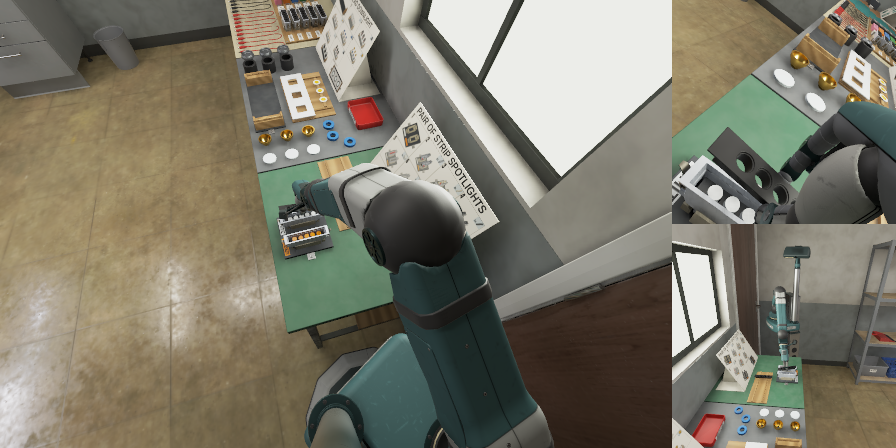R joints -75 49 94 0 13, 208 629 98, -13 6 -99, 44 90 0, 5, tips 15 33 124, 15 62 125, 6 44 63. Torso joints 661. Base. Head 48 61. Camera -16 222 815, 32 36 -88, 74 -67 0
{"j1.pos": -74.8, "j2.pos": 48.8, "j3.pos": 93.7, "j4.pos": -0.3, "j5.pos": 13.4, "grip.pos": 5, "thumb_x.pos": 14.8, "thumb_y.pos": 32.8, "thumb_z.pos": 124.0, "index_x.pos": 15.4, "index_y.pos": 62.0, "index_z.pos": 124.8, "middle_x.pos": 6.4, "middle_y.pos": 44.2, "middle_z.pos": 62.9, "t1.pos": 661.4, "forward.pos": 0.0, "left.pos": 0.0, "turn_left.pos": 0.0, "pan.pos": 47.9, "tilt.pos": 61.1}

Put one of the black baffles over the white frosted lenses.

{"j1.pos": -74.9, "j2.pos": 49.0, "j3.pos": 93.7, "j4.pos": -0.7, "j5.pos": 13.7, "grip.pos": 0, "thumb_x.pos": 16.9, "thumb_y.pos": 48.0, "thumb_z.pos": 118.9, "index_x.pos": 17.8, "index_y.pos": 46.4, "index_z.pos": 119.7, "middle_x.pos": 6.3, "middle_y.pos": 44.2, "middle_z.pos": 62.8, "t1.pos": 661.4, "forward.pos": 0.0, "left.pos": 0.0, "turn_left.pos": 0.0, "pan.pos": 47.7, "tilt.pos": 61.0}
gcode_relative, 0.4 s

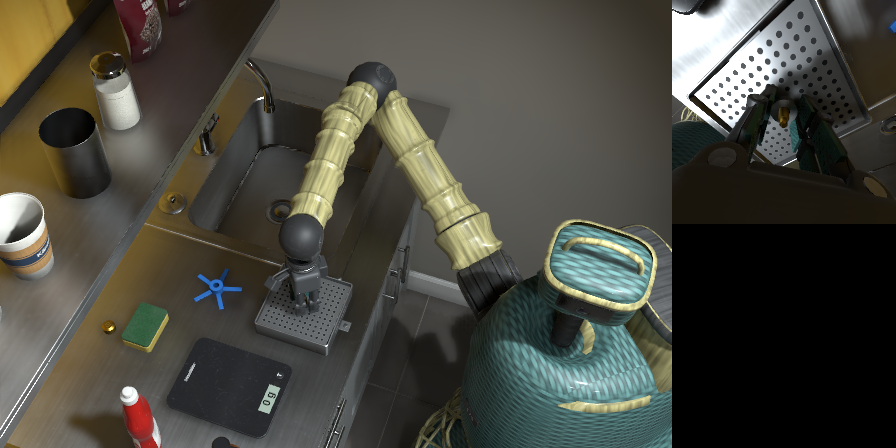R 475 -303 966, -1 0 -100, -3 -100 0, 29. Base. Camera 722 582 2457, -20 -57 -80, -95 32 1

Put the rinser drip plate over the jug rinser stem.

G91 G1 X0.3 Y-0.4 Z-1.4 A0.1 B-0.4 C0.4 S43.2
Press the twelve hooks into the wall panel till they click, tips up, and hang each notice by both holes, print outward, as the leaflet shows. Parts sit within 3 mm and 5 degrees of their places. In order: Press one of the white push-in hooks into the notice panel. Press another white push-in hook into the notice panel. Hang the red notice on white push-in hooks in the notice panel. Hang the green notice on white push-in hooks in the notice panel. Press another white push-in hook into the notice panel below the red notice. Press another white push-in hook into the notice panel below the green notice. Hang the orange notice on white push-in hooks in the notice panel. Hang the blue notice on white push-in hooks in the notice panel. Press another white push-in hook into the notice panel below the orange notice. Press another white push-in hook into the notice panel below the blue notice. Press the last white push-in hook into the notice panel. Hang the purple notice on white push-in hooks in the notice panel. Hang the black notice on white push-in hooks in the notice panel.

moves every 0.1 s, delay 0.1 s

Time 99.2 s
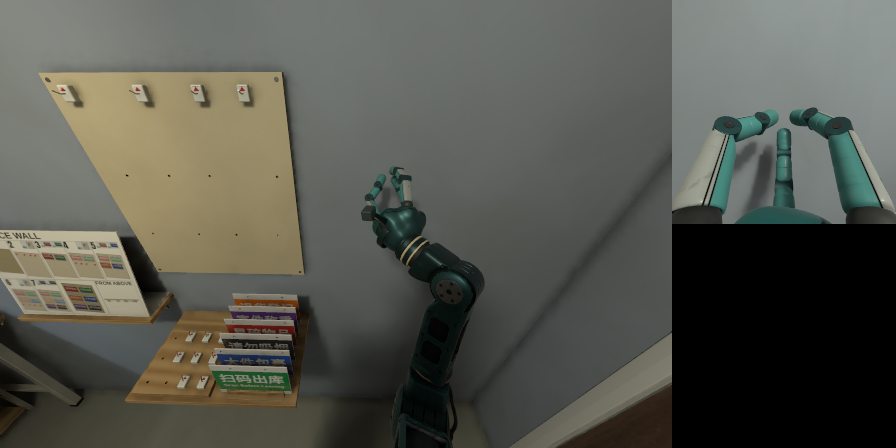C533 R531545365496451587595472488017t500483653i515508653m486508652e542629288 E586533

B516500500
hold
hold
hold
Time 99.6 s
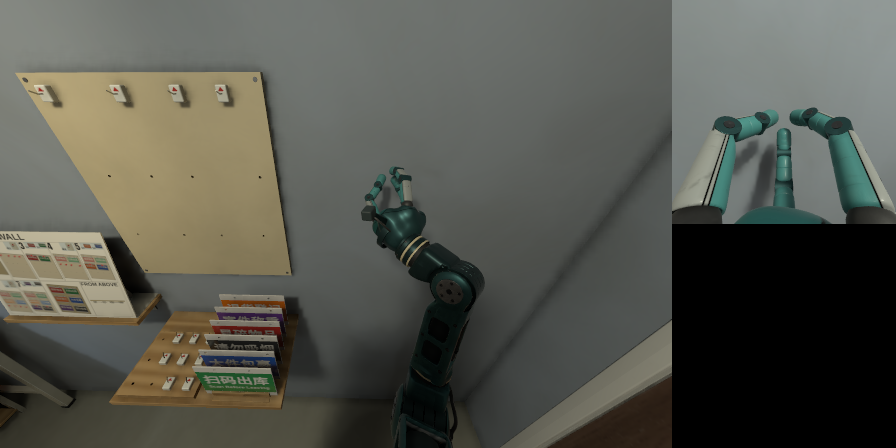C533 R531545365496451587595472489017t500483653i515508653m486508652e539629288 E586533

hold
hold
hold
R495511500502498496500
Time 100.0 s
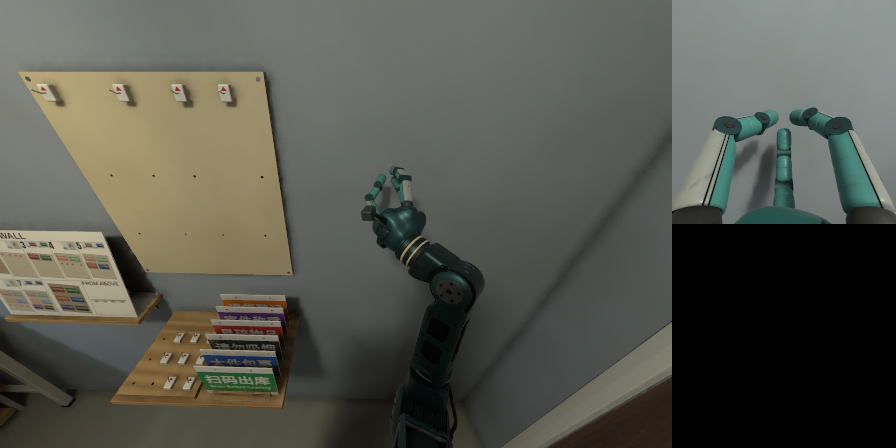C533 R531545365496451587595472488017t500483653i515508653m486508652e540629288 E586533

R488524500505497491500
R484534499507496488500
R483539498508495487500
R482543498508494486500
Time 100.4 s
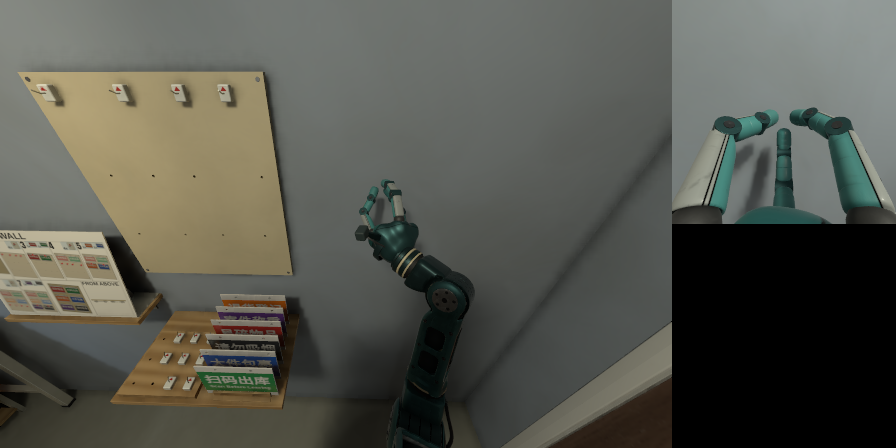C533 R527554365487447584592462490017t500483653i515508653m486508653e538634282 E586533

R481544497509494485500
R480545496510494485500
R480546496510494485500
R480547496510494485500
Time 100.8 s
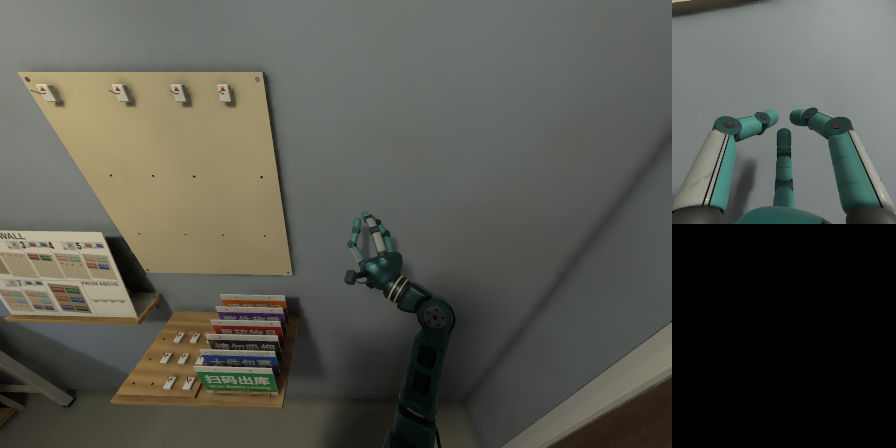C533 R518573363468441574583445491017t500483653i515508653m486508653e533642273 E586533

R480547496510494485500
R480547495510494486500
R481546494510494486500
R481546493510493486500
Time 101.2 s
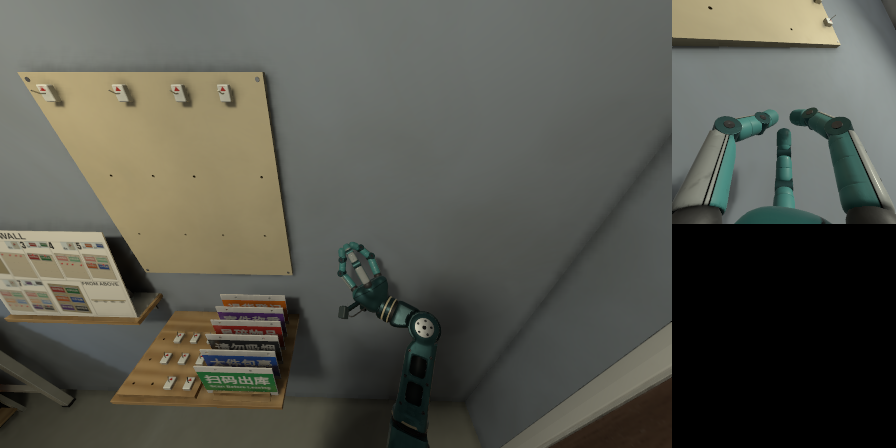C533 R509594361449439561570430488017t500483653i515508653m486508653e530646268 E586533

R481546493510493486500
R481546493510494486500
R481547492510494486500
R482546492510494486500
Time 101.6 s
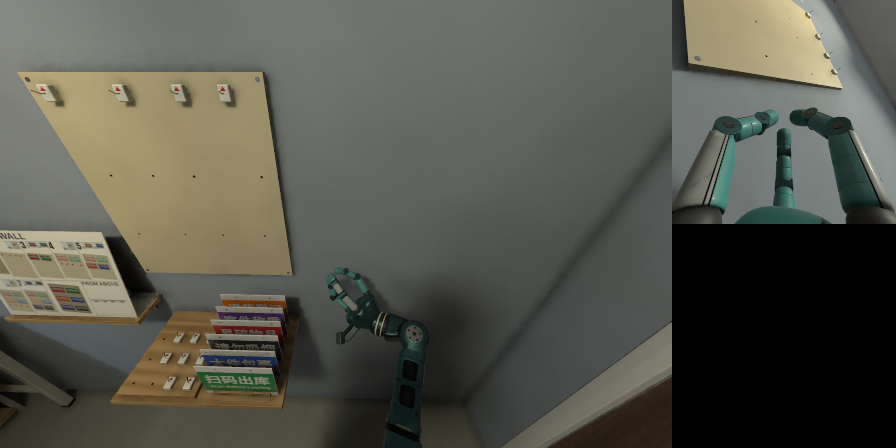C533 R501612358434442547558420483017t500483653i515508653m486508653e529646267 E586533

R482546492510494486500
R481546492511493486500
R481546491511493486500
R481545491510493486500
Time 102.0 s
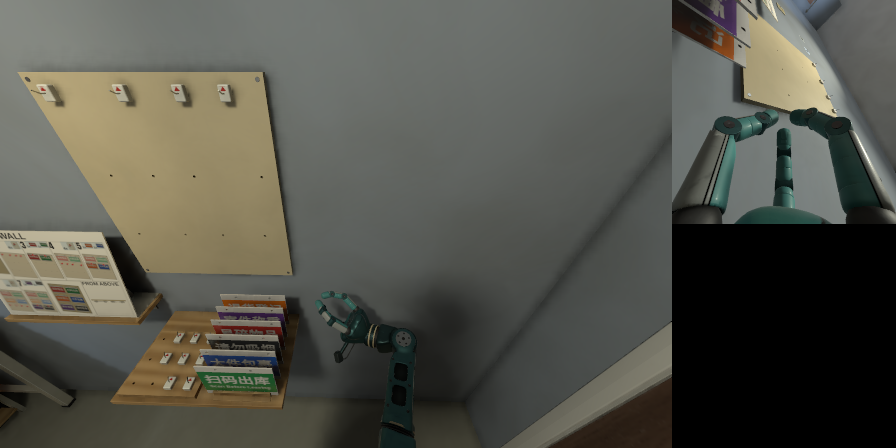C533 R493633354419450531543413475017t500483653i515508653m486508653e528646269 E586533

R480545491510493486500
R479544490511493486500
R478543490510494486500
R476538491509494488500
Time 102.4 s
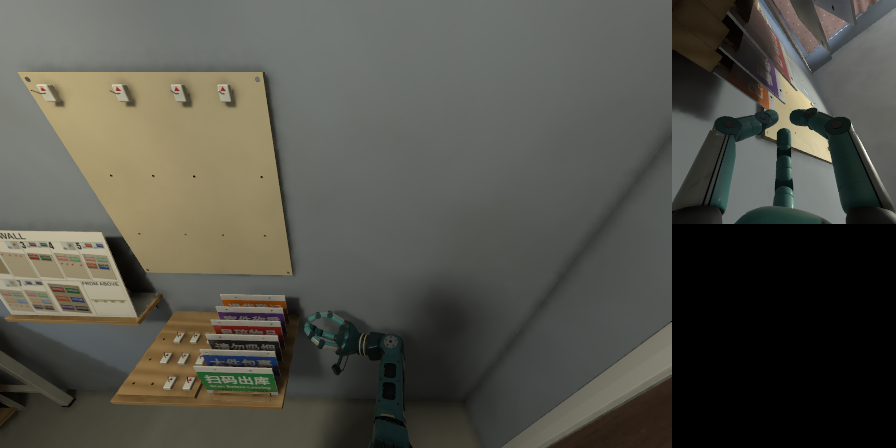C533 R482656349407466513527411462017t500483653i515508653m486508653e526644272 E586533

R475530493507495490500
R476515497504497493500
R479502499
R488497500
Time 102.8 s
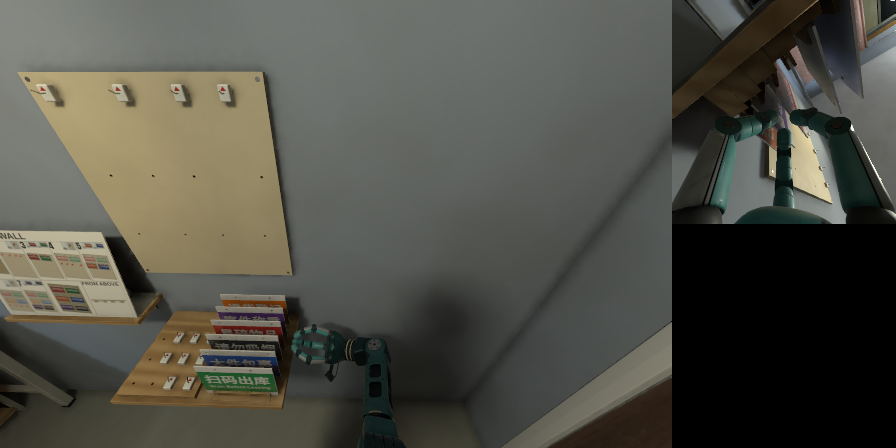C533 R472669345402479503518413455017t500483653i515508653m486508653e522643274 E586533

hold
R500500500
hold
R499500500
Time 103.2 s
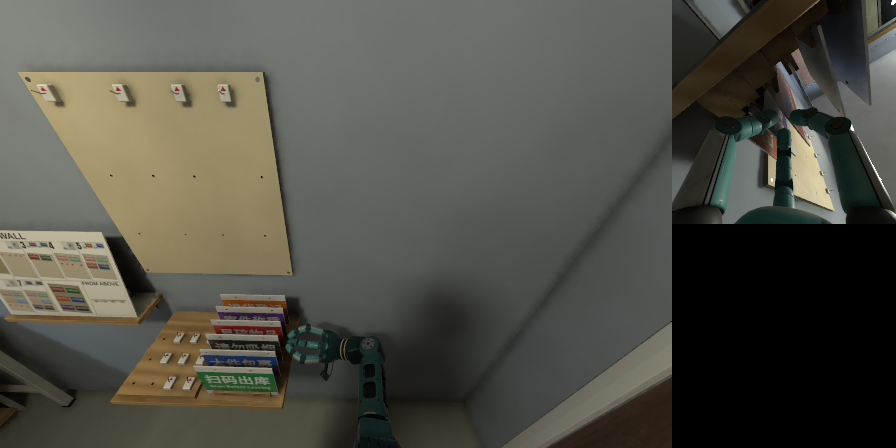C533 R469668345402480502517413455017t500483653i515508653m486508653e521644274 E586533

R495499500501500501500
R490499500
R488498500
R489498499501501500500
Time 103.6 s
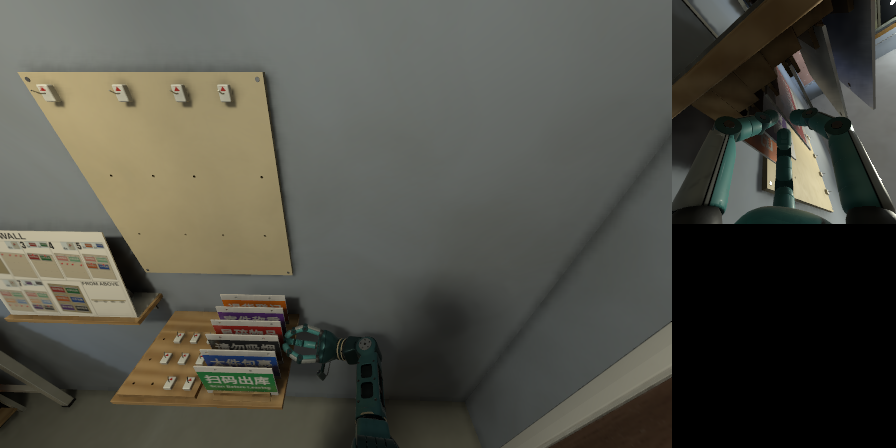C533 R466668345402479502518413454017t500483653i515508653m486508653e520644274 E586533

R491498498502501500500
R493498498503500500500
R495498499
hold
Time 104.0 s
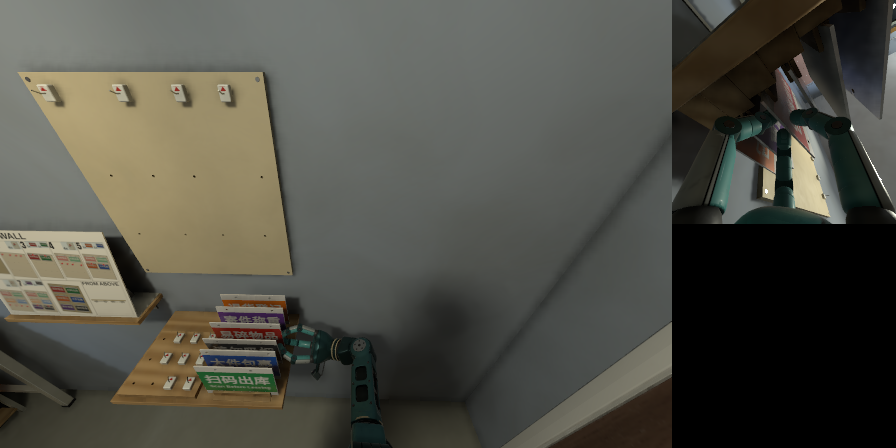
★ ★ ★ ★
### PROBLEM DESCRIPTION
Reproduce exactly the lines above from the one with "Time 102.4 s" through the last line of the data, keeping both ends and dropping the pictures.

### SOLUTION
Time 102.4 s
C533 R482656349407466513527411462017t500483653i515508653m486508653e526644272 E586533

R475530493507495490500
R476515497504497493500
R479502499
R488497500
Time 102.8 s
C533 R472669345402479503518413455017t500483653i515508653m486508653e522643274 E586533

hold
R500500500
hold
R499500500
Time 103.2 s
C533 R469668345402480502517413455017t500483653i515508653m486508653e521644274 E586533

R495499500501500501500
R490499500
R488498500
R489498499501501500500
Time 103.6 s
C533 R466668345402479502518413454017t500483653i515508653m486508653e520644274 E586533

R491498498502501500500
R493498498503500500500
R495498499
hold
Time 104.0 s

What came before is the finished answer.